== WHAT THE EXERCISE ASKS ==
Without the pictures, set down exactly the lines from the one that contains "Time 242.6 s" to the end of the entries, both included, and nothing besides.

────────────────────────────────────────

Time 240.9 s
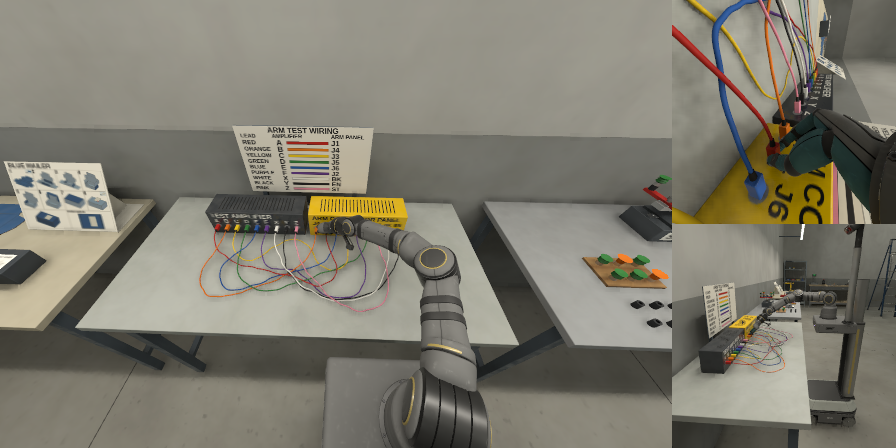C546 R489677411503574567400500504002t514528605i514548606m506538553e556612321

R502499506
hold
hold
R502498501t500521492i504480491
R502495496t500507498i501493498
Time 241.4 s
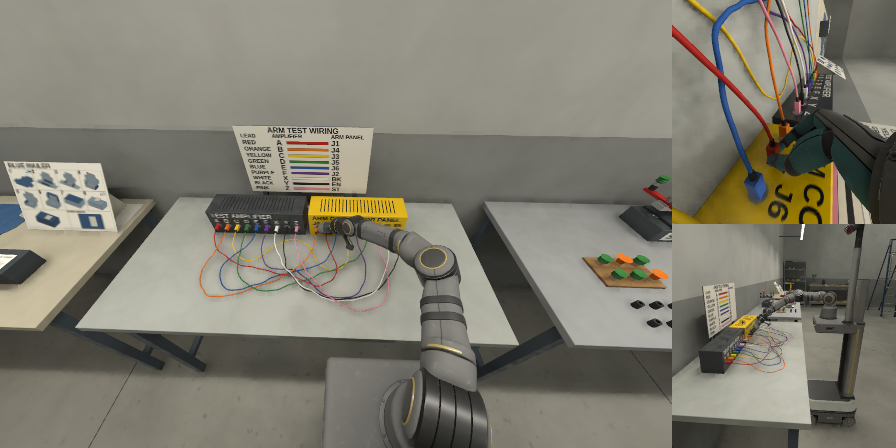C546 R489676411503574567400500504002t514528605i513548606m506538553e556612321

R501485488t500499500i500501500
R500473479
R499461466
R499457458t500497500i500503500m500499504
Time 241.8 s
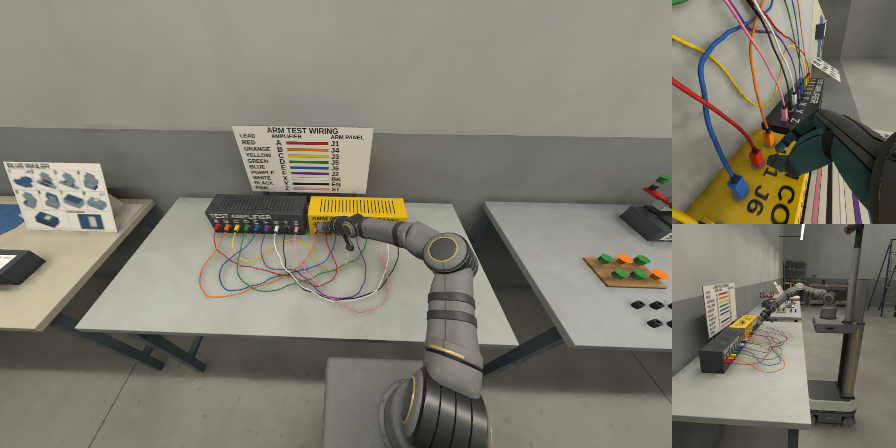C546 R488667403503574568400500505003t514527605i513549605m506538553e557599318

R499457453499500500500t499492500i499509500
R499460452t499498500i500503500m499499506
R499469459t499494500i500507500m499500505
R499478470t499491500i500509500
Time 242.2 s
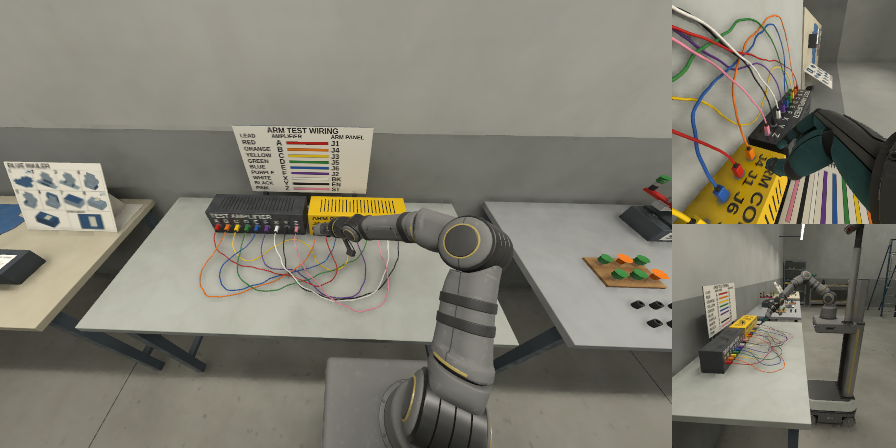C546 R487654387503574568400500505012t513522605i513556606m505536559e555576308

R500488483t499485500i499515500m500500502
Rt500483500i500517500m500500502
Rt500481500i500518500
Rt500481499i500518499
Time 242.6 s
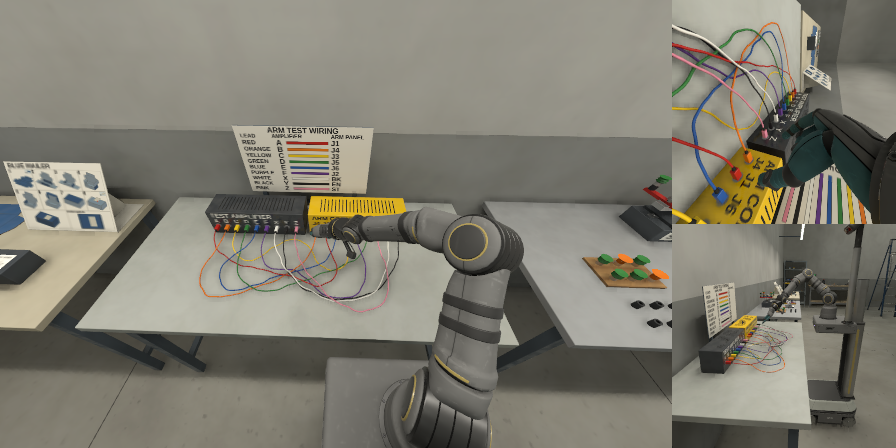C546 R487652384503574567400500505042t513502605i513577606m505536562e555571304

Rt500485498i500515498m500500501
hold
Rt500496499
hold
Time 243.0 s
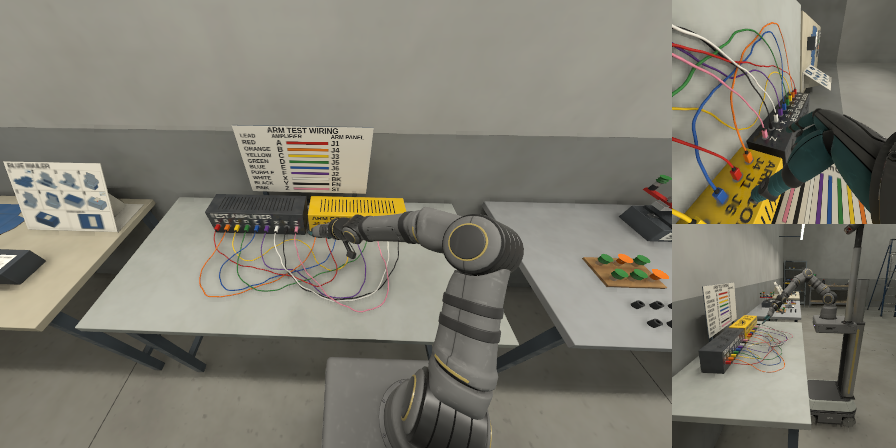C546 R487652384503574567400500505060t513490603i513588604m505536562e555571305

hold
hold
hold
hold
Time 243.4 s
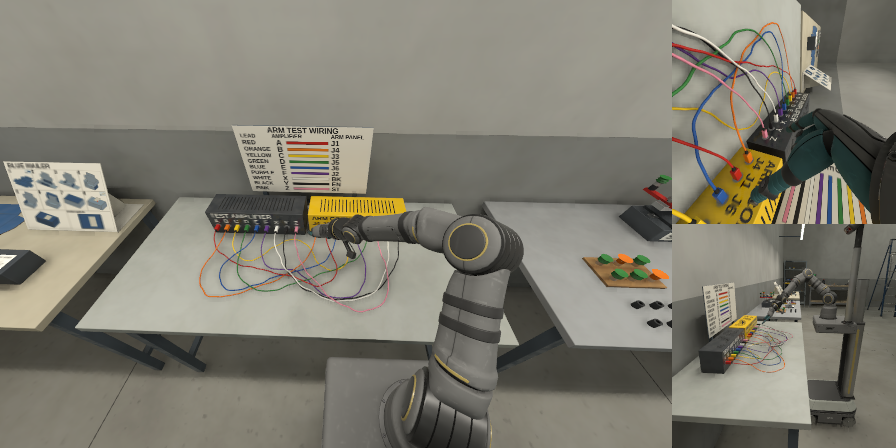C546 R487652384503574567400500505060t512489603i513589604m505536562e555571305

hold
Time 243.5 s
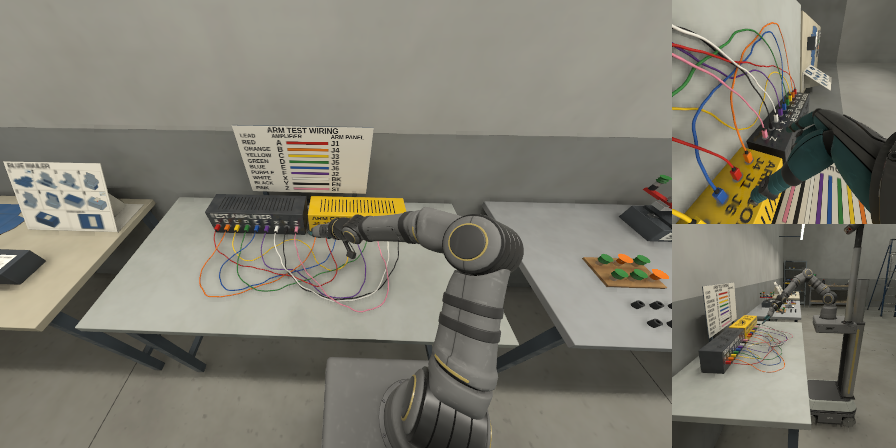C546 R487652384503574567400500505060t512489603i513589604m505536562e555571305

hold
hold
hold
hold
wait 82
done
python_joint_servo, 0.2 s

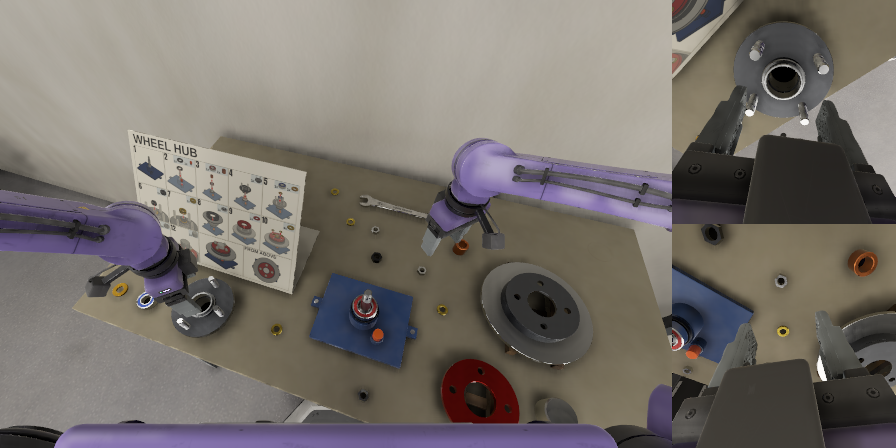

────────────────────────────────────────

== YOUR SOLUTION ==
Time 242.6 s
C546 R487652384503574567400500505042t513502605i513577606m505536562e555571304

Rt500485498i500515498m500500501
hold
Rt500496499
hold
Time 243.0 s
C546 R487652384503574567400500505060t513490603i513588604m505536562e555571305

hold
hold
hold
hold
Time 243.4 s
C546 R487652384503574567400500505060t512489603i513589604m505536562e555571305

hold
Time 243.5 s
C546 R487652384503574567400500505060t512489603i513589604m505536562e555571305

hold
hold
hold
hold
wait 82
done
python_joint_servo, 0.2 s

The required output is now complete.